1.OpenCVを使用してビデオをトリミングする。 2.YOLOv3は、ビデオ内のオブジェクトを検出するために使用されます。 3.ResNet50は検出された物体画像を2048次元の特徴ベクトルに変換する。
Milvusはアップロードされたデータセットから最も類似したオブジェクト画像を検索する。対応するオブジェクト名と画像ファイルのパスがMySQLから取得される。
読み続けて

Introducing Zilliz CLI and Agent Skills for Zilliz Cloud
Manage your vector database from your terminal or AI coding agent. Zilliz CLI and Agent Skills work with Claude Code, Cursor, Codex, and Copilot.

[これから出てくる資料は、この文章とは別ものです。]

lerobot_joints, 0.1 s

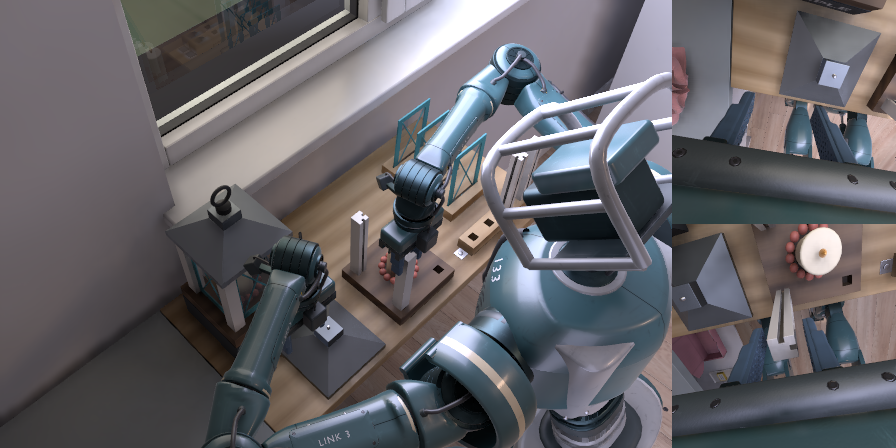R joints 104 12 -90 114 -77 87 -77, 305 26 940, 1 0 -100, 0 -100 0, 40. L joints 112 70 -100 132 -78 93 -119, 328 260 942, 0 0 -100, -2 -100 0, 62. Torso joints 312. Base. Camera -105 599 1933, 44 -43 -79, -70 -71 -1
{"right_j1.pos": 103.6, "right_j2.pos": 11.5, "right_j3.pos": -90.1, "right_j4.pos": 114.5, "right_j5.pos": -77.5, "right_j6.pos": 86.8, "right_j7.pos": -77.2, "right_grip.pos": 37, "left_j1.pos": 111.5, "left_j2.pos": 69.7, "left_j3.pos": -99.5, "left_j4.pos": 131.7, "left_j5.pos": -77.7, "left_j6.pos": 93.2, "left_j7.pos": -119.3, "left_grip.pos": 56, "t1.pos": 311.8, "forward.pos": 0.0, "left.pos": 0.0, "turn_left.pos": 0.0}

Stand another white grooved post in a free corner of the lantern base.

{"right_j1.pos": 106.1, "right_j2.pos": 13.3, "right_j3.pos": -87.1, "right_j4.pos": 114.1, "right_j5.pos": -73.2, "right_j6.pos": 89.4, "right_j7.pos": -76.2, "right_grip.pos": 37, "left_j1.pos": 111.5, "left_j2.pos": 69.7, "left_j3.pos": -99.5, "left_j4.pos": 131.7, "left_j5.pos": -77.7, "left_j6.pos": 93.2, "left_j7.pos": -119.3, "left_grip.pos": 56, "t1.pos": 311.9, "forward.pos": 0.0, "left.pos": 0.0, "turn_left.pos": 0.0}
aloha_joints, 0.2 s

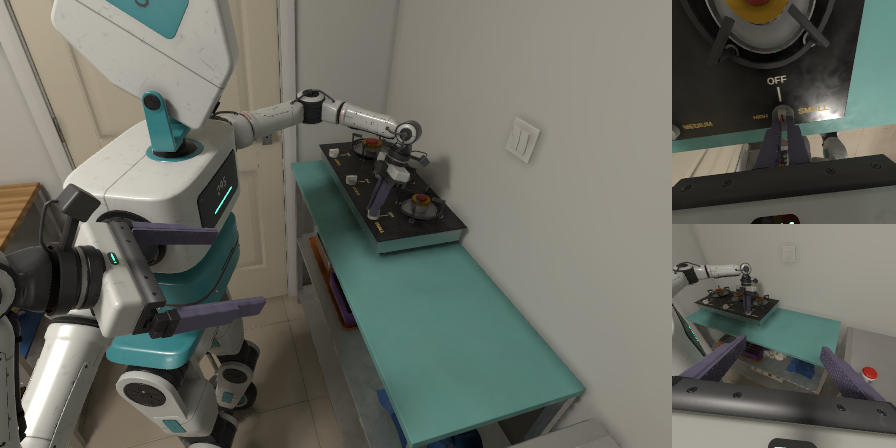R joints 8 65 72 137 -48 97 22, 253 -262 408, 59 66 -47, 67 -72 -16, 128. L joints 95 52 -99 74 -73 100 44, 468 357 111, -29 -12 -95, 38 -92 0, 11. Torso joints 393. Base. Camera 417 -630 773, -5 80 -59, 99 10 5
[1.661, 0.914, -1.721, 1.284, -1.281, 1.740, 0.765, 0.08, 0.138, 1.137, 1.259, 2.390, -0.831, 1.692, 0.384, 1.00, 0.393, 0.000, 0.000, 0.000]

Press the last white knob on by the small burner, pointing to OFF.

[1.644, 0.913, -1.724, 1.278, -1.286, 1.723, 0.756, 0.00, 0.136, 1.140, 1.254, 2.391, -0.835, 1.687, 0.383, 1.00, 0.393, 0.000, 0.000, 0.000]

Milvus/Zilliz + Surveillance: How Vector Databases Transform Multi-Camera Tracking
See how Milvus vector database enhances multi-camera tracking with similarity-based matching for better surveillance in retail, warehouses and transport hubs.

Vector Databases vs. Object-Relational Databases
Use a vector database for AI-powered similarity search; use an object-relational database for complex data modeling with both relational integrity and object-oriented features.